My brother Jay helps my mother, eighty-two, move back to Los Angeles. He puts her in the same apartment as his nanny, Lolo, where there is an extra bedroom. It’s near his house. She can walk to the ashram and to Erewhon, the old health food store where she used to buy all our vegetables when we first moved to California. She still follows the tenants of Ayurveda and eats kitchari with a small cut salad and bok choy or asparagus cooked in ghee, nothing else, three times a day.
It’s Thanksgiving. We have gathered at Jay’s. We are all in his kitchen, admiring the food my sister-in-law Macie has laid out, though we have all had a hand in cooking and prepping. Luke brined the turkey and we carried it down in the back of our car from Walnut Creek. Em’s boyfriend, Eric, has made the corn bread. Jay has prepared his favorite sweet potato marshmallow dish. We are laughing and chatting now, gathering our plates, serving ourselves. My mother hasn’t seen me eat meat since we started the Program. I have never admitted to her that I do. The last few times she was with us for Thanksgiving, I didn’t have turkey, but this morning Em and Eric; Luke and his girlfriend, Amanda; and Tim and I woke up at 4:00 A.M. and made the six-hour drive to Los Angeles, Luke’s brining turkey in the back of the car and on my mind. I’ve been looking forward to it all day. My brothers have continued to make it clear over the years that they want to be able to eat what they want to eat, but I haven’t. Over the phone and through email she and I continue to share diet tips; she is in support of the vegan powder I use, but I have never brought up the subject of my eating meat. There never came a time when her happiness didn’t feel tied to what I was eating. As we line up with our plates and forks, I consider forgoing the turkey. I feel all the old straitjackets descend, the old responsibility of being the only girl, her cohort. My mother is not eating anything. She had her kitchari earlier, though she is hovering in the kitchen, around the platters of sweet potatoes, string beans, salad, corn bread, turkey, watching what we each are choosing to put on our plates. It would be so much easier if I just didn’t have any turkey. But now she is laughing at something Macie has said and I spear a slice of breast and tuck it under my salad. She laughs again with Macie and I spear two more slices.

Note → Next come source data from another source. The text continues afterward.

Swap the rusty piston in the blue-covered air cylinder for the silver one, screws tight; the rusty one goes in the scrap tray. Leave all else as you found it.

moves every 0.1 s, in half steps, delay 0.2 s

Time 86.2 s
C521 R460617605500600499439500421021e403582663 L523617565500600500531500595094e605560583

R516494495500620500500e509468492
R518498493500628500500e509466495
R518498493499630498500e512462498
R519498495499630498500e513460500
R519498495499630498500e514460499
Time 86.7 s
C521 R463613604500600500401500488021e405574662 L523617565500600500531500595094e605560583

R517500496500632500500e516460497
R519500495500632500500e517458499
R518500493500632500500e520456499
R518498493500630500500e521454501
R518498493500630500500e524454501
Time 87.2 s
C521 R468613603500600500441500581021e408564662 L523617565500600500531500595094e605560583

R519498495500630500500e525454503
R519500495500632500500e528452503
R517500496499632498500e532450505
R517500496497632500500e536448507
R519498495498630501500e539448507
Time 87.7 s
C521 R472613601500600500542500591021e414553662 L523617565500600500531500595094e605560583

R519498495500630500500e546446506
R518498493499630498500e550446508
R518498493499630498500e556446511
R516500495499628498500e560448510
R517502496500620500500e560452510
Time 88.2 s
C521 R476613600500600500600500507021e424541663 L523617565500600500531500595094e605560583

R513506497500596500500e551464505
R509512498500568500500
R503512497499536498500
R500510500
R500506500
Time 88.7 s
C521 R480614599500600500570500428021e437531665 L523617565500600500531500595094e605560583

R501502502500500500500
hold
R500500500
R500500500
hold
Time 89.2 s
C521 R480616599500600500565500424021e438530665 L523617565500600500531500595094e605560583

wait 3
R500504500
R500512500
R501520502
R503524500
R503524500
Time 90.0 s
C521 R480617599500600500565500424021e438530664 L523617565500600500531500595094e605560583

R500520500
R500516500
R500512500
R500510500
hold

I approach the table set for twelve; the only seat not taken is beside my mother. I check that the turkey is still hidden under my salad as I take my seat. If I don’t pick it up or draw attention to it in any way, maybe she won’t notice it’s there. But I’ve chosen a slice with crispy skin, my favorite thing. It’s more than the skin, of course. Eating this meat, now, is a validation of me. A validation of all I’ve come to understand about myself, a validation of the journey and also of the arrival. Eating this turkey doesn’t mean I believe turkey is better for me than almonds or filberts or blended salad, but it does mean that I’ve created a life where there is room for less-than-perfect eating and where there is balance. Balance is its own kind of health, the kind I want most.
Beside me, my mother is holding a conversation with Braddy, seated on her other side. I eat some sweet potato, then a forkful of string beans, a spoonful of stuffing. A little bit of this, a little bit of that. After a few moments, I’m tired of stalling. Around me, everyone else is eating the turkey and it looks delicious. My heart is beating hard as I move the spring mix aside with my fork and stab the slice of turkey. Though she is still talking to my brother and isn’t looking at me, I can feel her awareness. Alarm bells of adrenaline go off inside me, and the periphery of my vision blurs as I raise the piece to my lips and take a bite. My heart is pounding so hard, I can’t taste anything. I chew anyway, swallow. She continues to talk to Braddy. I take another bite. She is still talking and responding to my brother as I swallow this bite, too. Had I expected her to shatter? Expected this to annihilate her? Jay calls to her from across the table and she answers, then she says something to Braddy’s son, Otto, seated beside Jay. Otto responds. I feel the anticlimax of this moment, the waste. All these years I carried around the guilt and the burden and this was all I had to do? I take another bite, and my heart is still pounding but not as hard now. I chew. I’m not comfortable. I still can’t taste the meat, though to her it must appear as though I’m eating this turkey easily. I look around the table at her children and grandchildren laughing with her and one another, enjoying this meal, their plates filled with beautiful food. What must she think of the fact that none of her offspring has followed in the extreme path she continues to take with diet and prescribed to us in our formative years? I wonder if it does indeed look like a careless, blithe decision to become the carefree eaters that my brothers and I must seem to her to be. Our easiness, now, belies all we have suffered, our struggles for normalcy over decades around eating. This is our gift to her: the sparing of any recrimination, the sparing of the personal battle we have each waged to get to who we are now.